Based on the above, it can be considered that our method utilizes more realistic assumptions about how market participants interact in housing markets. Principally, in contrast with the existing outdated theories and assumptions, our method touches upon the irrational bubble theory and additionally on the realistic and logical assumption that during housing bubbles, all speculative activities of the market participants (i.e. individuals, investment firms, financial institutions, and builders) achieve an approximate synchronisation. This assumption has been validated empirically by employing a correlation analysis in Section 7.1.5 (and Section 6.2.2). Furthermore, our method does not take into account any assumptions about rational price expectations from the market participants’ point of view, which is a key subject of contention in the existing bubble debate.
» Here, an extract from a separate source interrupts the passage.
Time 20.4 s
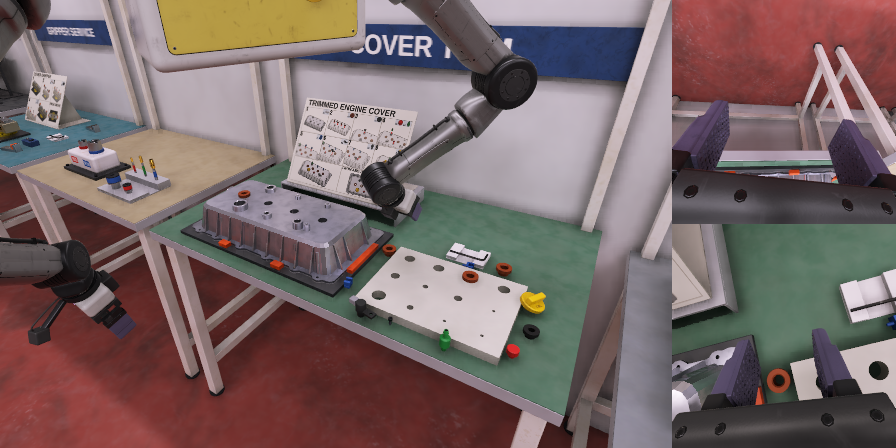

Third, in the existing bubble identification models, various assumptions about the bubble’s potential movement path or the probability of collapse have been applied (Cameron et al. 2006, Zhou and Sornette 2003, Himmelberg et. al 2005, McCarthy and Peach 2005). The general limitations associated with statistical and econometric forecasting have been well documented by Philips (2004), Chen and Wang (2004) and Vasigh et al. (2013). As was once said by an early statistician, Simpson (1952), ‘‘The only thing certain about the future is that it is uncertain.’’ Compared to the various existing bubble tests in the literature, our method’s advantage is that it does not require any forecasting or assumptions about the potential bubble movement path because it is a purely diagnostic model (it is only concerned with assessing the present bubble situation in the UK housing market).